The son of a New Haven blacksmith, Lyman Beecher (1775 – 1863) became one of America’s most influential Second Great Awakening ministers while fathering 13 children who helped profoundly transform 19th-century America’s views on slavery, education, women’s rights, and religion. Beecher himself was a complex figure: though virulent in his anti-Catholicism, he was co-founder of the American Temperance Society and an outspoken anti-slavery voice who modeled the concept of passionate advocacy for his children, many of whom followed in his footsteps.

All seven of Lyman Beecher’s sons who survived to adulthood became ministers and anti-slavery advocates. Edward (1803 – 1895) organized the first anti-slavery society in Illinois. Charles (1815 – 1900) moved to Florida at war’s end to minister to newly freed slaves.

HenryWard Beecher (1813 – 1887) became the most famous of the Beecher ministers, eclipsing even his father. As pastor of Plymouth Church in Brooklyn,New York, he was a tireless advocate for abolition, women’s suffrage, the hotly contested Darwinian theory of evolution, and a now-dominant Christian theology that emphasized God’s love for humankind. His fame took yet more notoriety when he was charged with adultery by Theodore Tilton in 1875, a highly publicized trial that resulted in a hung jury—and divided the Beecher family.

The most famous of all the Beechers was Harriet (1811– 1896), author of Uncle Tom’s Cabin, the book Abraham Lincoln reputedly credited as “the book that started this Great War.” With her husband Calvin Stowe, Harriet had supported the Underground Railroad in her home in Cincinnati, and, after the passage of the Fugitive Slave Act in 1850, she felt compelled to write Uncle Tom’s Cabin, which in book form sold 300,000 copies its first year and strongly shaped Northern sentiment against Southern slavery. (See “The Most Famous American,” Summer 2011, and “’Must Read Book’ Is 160 Years Old,” Summer 2011.)

Harriet’s education had begun at the Hartford Female Seminary started by her sister Catherine (1800 – 1878)—assisted by sister Mary (1805–1900)—who became one of the 19th century’s leading education authorities. Her books about domestic economy shaped 19th-century middle-class homemaking standards for decades.

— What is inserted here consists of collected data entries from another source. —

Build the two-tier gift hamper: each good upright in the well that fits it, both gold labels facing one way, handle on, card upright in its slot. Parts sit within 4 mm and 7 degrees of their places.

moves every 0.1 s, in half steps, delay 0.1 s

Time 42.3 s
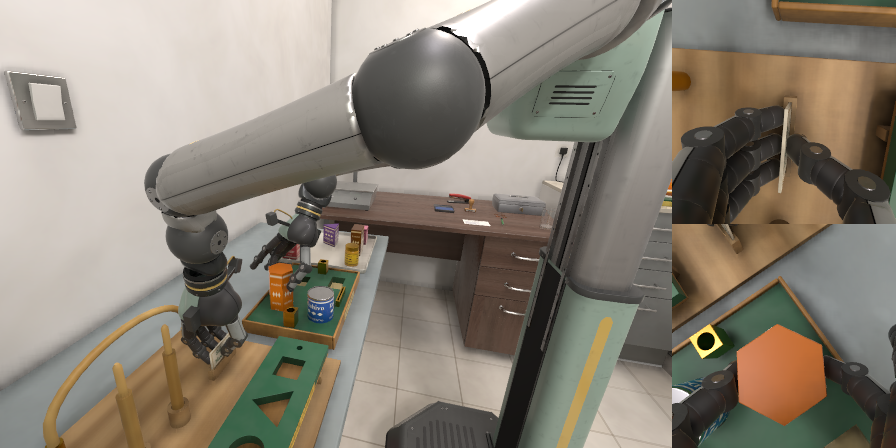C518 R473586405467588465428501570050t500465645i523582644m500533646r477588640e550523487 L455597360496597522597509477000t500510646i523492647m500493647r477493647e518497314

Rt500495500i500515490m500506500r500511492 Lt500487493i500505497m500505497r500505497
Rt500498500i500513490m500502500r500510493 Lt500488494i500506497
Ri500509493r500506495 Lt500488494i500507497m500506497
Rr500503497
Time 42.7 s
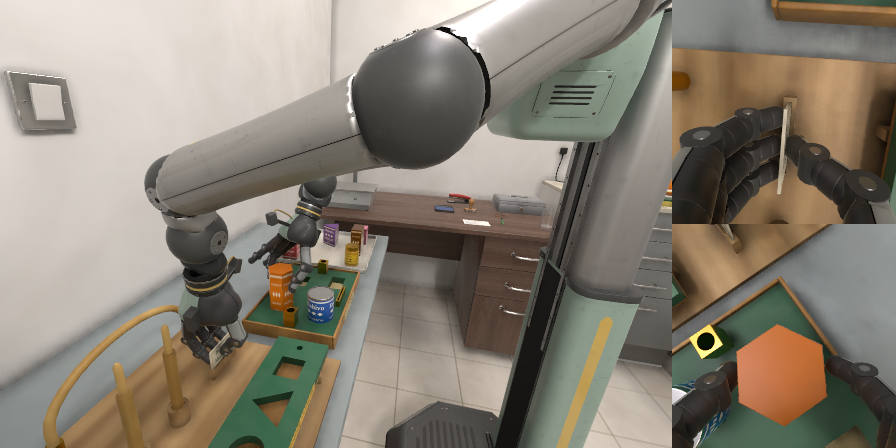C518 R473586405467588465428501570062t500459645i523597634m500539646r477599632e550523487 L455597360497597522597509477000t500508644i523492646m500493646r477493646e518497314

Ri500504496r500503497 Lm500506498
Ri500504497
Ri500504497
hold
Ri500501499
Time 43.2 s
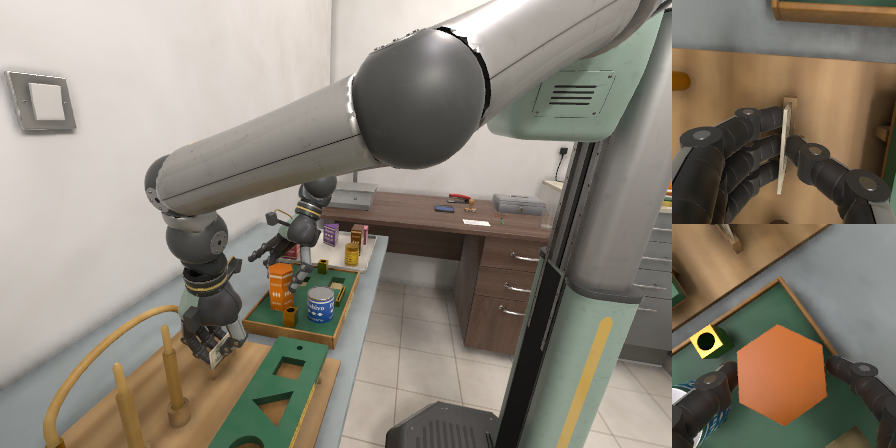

Isabella (1822– 1907) became a strong voice in the American women’s suffrage movement. She founded the Connecticut Women Suffrage Association and led it for 36 years, during which time she helped secure women the right to vote in local matters such as school and library spending, and succeeded in getting passed a law protecting Connecticut women’s property rights.

Summer 2011,

Much of the credit for the Beecher children’s influence goes to their mothers. Roxana Foote Beecher, mother to 9 of the 13, was, according to historian Joan D. Hedrick in Harriet Beecher Stowe, a Life (Oxford University Press, 1994) idealized by her family after her 1815 death from tuberculosis as “the symbol of all that was most perfect in womanhood.” Harriet Porter Beecher, whom Lyman married in 1817, was, like Roxana, a woman of “vigorous and cultivated intellect,” and she continued to provide the dual-gendered foundation for achievement that characterized the Lyman family. In a state with a long tradition of leading families, few if any have achieved more than the remarkable Beecher family of Litchfield.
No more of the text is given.